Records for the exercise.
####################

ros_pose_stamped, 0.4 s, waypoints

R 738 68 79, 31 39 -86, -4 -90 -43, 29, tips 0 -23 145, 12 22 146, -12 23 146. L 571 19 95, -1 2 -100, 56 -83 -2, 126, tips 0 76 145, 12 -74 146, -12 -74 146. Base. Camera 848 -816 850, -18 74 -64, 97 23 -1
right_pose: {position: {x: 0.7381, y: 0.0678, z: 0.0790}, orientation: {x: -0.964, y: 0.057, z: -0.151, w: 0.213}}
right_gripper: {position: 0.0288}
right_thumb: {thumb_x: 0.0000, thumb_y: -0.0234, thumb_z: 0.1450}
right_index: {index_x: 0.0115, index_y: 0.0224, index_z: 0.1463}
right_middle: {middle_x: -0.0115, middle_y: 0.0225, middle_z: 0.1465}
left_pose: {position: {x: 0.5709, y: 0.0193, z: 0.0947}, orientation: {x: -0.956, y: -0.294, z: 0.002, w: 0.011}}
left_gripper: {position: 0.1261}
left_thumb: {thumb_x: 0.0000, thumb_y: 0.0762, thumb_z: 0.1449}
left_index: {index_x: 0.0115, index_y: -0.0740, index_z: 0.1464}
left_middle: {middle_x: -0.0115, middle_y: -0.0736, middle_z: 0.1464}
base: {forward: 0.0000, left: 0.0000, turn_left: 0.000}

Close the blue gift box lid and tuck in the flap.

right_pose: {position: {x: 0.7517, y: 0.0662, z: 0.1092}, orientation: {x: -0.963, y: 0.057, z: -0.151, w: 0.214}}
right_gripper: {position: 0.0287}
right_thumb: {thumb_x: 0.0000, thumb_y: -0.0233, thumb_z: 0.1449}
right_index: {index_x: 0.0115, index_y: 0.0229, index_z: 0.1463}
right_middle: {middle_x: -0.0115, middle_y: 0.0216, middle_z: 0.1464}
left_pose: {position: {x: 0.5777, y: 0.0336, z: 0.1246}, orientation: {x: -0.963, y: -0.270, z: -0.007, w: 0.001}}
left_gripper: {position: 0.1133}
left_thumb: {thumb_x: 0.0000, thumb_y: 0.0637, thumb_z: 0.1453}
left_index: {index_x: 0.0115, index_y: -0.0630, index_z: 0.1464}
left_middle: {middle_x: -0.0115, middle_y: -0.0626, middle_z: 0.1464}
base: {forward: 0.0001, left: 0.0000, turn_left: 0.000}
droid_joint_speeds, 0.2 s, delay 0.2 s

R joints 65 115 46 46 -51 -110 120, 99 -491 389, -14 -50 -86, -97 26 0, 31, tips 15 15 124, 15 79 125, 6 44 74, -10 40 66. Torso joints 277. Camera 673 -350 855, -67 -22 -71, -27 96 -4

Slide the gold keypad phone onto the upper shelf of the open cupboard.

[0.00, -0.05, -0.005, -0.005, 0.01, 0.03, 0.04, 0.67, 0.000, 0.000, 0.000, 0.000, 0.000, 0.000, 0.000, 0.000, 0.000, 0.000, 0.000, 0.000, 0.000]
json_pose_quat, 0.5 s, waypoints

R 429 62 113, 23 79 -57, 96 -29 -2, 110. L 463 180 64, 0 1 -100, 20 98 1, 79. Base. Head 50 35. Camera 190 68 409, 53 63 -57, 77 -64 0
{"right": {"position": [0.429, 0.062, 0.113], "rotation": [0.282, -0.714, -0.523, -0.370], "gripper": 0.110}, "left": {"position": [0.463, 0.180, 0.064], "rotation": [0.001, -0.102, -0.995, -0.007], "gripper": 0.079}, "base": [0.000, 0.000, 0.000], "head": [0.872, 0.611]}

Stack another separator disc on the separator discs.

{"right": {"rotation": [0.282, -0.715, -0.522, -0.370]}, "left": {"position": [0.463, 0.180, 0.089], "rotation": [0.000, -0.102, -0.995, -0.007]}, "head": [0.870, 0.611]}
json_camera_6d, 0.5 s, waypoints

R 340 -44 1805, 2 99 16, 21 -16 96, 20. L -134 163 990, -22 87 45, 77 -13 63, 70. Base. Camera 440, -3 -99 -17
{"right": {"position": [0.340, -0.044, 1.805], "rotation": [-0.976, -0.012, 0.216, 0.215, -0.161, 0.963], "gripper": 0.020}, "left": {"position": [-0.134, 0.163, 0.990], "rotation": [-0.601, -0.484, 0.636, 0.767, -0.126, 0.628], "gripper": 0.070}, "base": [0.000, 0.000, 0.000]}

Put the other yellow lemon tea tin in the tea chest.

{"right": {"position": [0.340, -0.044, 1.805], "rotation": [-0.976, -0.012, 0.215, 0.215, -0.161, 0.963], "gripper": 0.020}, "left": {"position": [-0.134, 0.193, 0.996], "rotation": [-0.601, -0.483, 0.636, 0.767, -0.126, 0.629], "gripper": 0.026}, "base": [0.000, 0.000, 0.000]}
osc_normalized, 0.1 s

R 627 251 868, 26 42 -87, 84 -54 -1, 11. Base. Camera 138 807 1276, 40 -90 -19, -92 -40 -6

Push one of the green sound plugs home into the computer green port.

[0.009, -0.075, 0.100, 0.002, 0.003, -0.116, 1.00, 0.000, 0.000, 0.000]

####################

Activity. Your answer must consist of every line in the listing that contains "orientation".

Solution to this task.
right_pose: {position: {x: 0.7381, y: 0.0678, z: 0.0790}, orientation: {x: -0.964, y: 0.057, z: -0.151, w: 0.213}}
left_pose: {position: {x: 0.5709, y: 0.0193, z: 0.0947}, orientation: {x: -0.956, y: -0.294, z: 0.002, w: 0.011}}
right_pose: {position: {x: 0.7517, y: 0.0662, z: 0.1092}, orientation: {x: -0.963, y: 0.057, z: -0.151, w: 0.214}}
left_pose: {position: {x: 0.5777, y: 0.0336, z: 0.1246}, orientation: {x: -0.963, y: -0.270, z: -0.007, w: 0.001}}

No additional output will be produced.